LOG = logging.getLogger(__name__)

torch = require_torch("generation")
try:
    PreTrainedModel, PreTrainedTokenizer = require_transformer_base_classes(
        "generation"
    )
except (
    ImportError,
    RuntimeError,
    ModuleNotFoundError,
):  # pragma: no cover - stub fallback
    PreTrainedModel = Any
    PreTrainedTokenizer = Any

if TYPE_CHECKING:
    import torch as torch_types
    from transformers.tokenization_utils import (
        PreTrainedTokenizer as PreTrainedTokenizerType,
    )

    Tensor = torch_types.Tensor
else:
    PreTrainedTokenizerType = Any
    Tensor = Any


def _env_flag(name: str, default: bool = False) -> bool:
    value = os.getenv(name)
    if value is None:
        return default
    return value.strip().lower() in {"1", "true", "yes", "y", "on"}



[docs]
class LocalGenerationMixin:
    """Handle prompt expansion, tokenization, and local HF sampling."""

    ctx: GenerationContext

    def __init__(self, ctx: GenerationContext) -> None:
        self.ctx = ctx


[docs]
    def describe(self) -> dict[str, Any]:
        """Expose the underlying generation configuration for logging."""
        return self.ctx.as_dict()


    def _prompt_char_limit(self) -> int:
        """Return the token limit applied to prompts for vLLM/local calls."""
        try:
            helpers_mod = __import__(
                "maxent_grpo.training.rollout.helpers",
                fromlist=["PROMPT_CHAR_LIMIT"],
            )
            limit_base = getattr(helpers_mod, "PROMPT_CHAR_LIMIT", PROMPT_CHAR_LIMIT)
        except ImportError:
            limit_base = PROMPT_CHAR_LIMIT
        limit_env = int(limit_base) if isinstance(limit_base, int) else 0
        approx_limit = (
            int(self.ctx.max_prompt_len) * 4
            if self.ctx.max_prompt_len and self.ctx.max_prompt_len > 0
            else 0
        )
        if limit_env <= 0 and approx_limit <= 0:
            return 0
        if limit_env <= 0:
            return approx_limit
        if approx_limit <= 0:
            return limit_env
        return max(limit_env, approx_limit)

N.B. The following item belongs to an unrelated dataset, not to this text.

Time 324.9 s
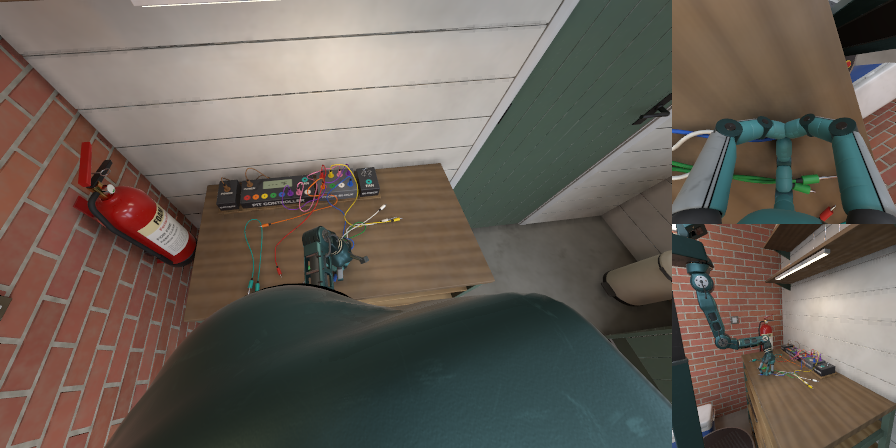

    def _build_local_prompt_requests(
        self,
        prompts: List[str],
        target_counts: List[int],
    ) -> Tuple[List[str], List[int]]:
        """Expand prompts by their requested counts for local sampling."""
        expanded_prompts: List[str] = []
        prompt_indices: List[int] = []
        for idx, (prompt, target_count) in enumerate(zip(prompts, target_counts)):
            adjusted_target = max(0, int(target_count))
            if adjusted_target <= 0:
                continue
            expanded_prompts.extend([prompt] * adjusted_target)
            prompt_indices.extend([idx] * adjusted_target)
        return expanded_prompts, prompt_indices

    def _tokenize_expanded_prompts(
        self,
        expanded_prompts: List[str],
    ) -> Tuple[Any, List[int]]:
        """Tokenize prompts for local generation and track prompt lengths."""
        tokenizer = self.ctx.tokenizer
        if callable(tokenizer):
            try:
                encoder_inputs = tokenizer(
                    expanded_prompts,
                    return_tensors="pt",
                    padding=True,
                    truncation=True,
                    max_length=self.ctx.max_prompt_len,
                )
            except TypeError:
                encoder_inputs = tokenizer(expanded_prompts)
            if hasattr(encoder_inputs, "to"):
                encoder_inputs = encoder_inputs.to(self.ctx.device)
            mask = cast(Any, encoder_inputs["attention_mask"])
            prompt_lengths = mask.sum(dim=1).detach().cpu().tolist()
            return encoder_inputs, prompt_lengths

        # Fallback for lightweight stubs that only provide ``decode``.
        lengths = [len(p) for p in expanded_prompts]

        class _Mask:
            def __init__(self, vals: List[int]) -> None:
                self._vals = vals

            def sum(self, _dim: int = 1) -> "_Mask":
                return self

            def detach(self) -> "_Mask":
                return self

            def cpu(self) -> "_Mask":
                return self

            def tolist(self) -> List[int]:
                return list(self._vals)

        class _Inputs(dict):
            def __init__(self, lens: List[int]) -> None:
                super().__init__(attention_mask=_Mask(lens))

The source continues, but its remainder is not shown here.